Entre las competencias que el Estatuto reconoce a la comunidad autónoma, figuran la promoción y planificación del desarrollo económico, la regulación de las cajas de ahorro, la gestión del régimen económico de la seguridad social, la ejecución y ordenación de la banca y crédito, y la creación de un sector público propio. Todas estas competencias son recogidas en el título primero del texto. El título tercero (Hacienda y Patrimonio) establece las bases en que se apoyará el sistema de financiación de dichas competencias transferidas del Estado a la comunidad autónoma. El artículo 41-2-d establece que «la aportación del País Vasco al Estado, consistirá en un cupo global integrado por los correspondientes a cada uno de sus territorios como contribución a todas las cargas del Estado que no asuma la comunidad autónoma».

El artículo 43-1 determina, por su parte, que el patrimonio de la comunidad autónoma estará integrado por «los derechos y bienes del Estado u otros organismos públicos afectos a servicios y competencias asumidos por dicha comunidad». En este punto se ha producido una de las dos modificaciones sustanciales respecto al texto aprobado en Guernica por los parlamentarios vascos y presentado a las Cortes el pasado 29 de diciembre. En el proyecto original se consideraba «propiedad del País Vasco todos los derechos y bienes del Estado radicados en su territorio, excepto los afectados a funciones cuyo ejercicio se haya resevado el Estado».

La otra modificación introducida a última hora (negociación Suárez-Garaikoetxea) consiste en la exigencia de que el concierto sea aprobado por ley.
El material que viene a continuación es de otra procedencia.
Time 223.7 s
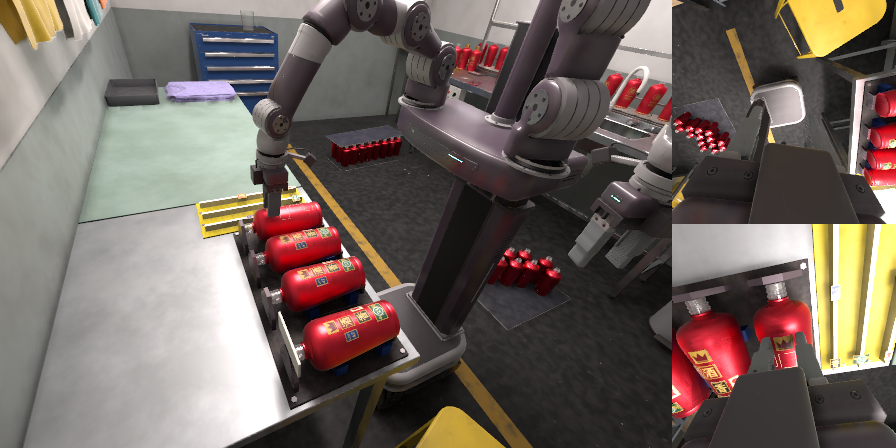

El texto de Guernica se limitaba a establecer que la negociación de cada cupo se haría en el seno de una comisión mixta, entendiéndose que bastaba el acuerdo del Gobierno para que el cupo negociado surtiera efecto. El que ahora se establezca el requisito previo de una ley votada en el Parlamento, es quizá el más grande trozo de piel dejado por Garaikoetxea en la gatera de la negociación. El PNV, en particular, teme que esta cautela pueda atrasar enormemente el fin de la discusión del concierto y dificultar, paralelamente, un acuerdo satisfactorio. Con todo, el planteamiento finalmente recogido en el Estatuto se acerca más al inicialmente propuesto por el PNV que al de cualquier otro partido.

La otra divergencia del PSOE, compartida por la mayoría de las fuerzas de izquierda, hace referencia al carácter provincial de los cupos. Los socialistas propugnaban la negociación de un cupo global del conjunto de la comunidad, que permitiera una utilización más coherente de la política fiscal como instrumento de política económica. Sin embargo, lo regulado en el Estatuto son únicamente los principios y bases de los conciertos. La verdadera batalla -y auténtica piedra de toque de la voluntad autonomista del Gobierno- se producirá en la negociación concreta de los contenidos económicos de tales conciertos. Esta negociación puede durar meses y, desde luego, no es previsible que sus efectos puedan ser perceptibles antes de dos o tres años. A su vez, la utilización que el PNV, fuerza sin duda hegemónica en los futuros Gobierno y Parlamento vascos, haga de la Hacienda autónoma de cara a la reordenación de la economía vasca, dará la medida del progresismo de los herederos actuales de Sabino Arana.